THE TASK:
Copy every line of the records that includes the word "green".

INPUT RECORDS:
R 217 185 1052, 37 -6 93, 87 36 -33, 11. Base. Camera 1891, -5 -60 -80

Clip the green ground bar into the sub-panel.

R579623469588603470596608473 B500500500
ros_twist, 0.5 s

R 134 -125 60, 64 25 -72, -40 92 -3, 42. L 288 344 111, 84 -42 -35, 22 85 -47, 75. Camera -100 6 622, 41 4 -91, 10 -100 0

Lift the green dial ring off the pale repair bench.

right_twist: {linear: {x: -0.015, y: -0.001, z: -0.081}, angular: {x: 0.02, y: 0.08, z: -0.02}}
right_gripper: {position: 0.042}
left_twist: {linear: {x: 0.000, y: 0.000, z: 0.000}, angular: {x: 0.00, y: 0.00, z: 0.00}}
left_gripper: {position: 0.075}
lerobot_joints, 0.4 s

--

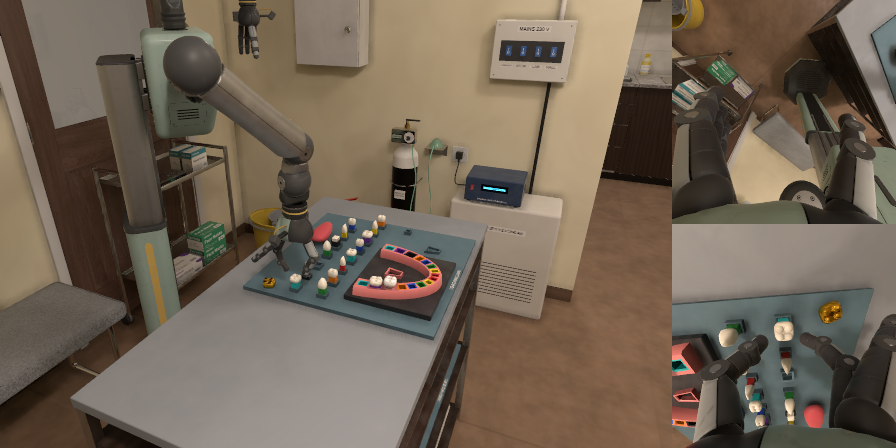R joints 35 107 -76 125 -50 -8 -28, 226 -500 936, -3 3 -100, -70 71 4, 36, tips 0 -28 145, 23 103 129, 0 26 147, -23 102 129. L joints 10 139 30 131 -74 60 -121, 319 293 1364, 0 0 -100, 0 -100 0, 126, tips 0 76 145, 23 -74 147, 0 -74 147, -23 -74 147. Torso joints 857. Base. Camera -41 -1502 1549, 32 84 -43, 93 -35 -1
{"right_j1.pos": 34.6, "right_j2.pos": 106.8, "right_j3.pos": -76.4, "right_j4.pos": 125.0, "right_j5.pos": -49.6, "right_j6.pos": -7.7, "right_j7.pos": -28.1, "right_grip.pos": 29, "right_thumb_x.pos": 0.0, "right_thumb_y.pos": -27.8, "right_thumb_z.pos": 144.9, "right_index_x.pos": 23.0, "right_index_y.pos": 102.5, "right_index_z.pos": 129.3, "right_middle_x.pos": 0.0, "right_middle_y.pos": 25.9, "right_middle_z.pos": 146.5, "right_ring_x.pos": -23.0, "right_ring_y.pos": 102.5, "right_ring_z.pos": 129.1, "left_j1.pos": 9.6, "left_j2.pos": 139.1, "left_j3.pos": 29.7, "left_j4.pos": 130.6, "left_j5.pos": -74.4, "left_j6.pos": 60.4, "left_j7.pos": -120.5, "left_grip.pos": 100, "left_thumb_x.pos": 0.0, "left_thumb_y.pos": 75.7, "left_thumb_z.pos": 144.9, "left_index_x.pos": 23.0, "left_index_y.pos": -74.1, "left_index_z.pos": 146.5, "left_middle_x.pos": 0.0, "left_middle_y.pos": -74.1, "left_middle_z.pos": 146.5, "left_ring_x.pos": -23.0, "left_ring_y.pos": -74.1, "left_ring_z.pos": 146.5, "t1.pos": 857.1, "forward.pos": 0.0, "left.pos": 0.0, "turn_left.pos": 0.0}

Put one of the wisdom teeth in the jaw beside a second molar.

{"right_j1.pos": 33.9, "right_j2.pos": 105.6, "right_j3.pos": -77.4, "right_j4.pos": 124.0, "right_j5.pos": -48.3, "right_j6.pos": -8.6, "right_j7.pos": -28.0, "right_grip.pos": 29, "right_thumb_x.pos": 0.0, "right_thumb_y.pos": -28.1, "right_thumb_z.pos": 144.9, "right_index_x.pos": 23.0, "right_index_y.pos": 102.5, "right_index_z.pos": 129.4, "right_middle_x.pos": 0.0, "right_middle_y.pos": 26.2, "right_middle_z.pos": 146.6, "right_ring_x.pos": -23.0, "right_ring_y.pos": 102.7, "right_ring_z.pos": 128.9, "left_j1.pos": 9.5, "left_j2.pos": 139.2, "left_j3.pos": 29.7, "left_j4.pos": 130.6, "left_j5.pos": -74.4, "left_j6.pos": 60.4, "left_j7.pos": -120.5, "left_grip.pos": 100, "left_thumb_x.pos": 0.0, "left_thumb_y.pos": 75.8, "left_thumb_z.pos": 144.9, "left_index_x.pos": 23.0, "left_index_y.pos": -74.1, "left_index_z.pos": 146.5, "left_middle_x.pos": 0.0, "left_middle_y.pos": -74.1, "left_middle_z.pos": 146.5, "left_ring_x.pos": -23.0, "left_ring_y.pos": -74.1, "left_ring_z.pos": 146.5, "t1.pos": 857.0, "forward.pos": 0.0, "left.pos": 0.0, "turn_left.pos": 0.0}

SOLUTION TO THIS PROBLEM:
Clip the green ground bar into the sub-panel.
Lift the green dial ring off the pale repair bench.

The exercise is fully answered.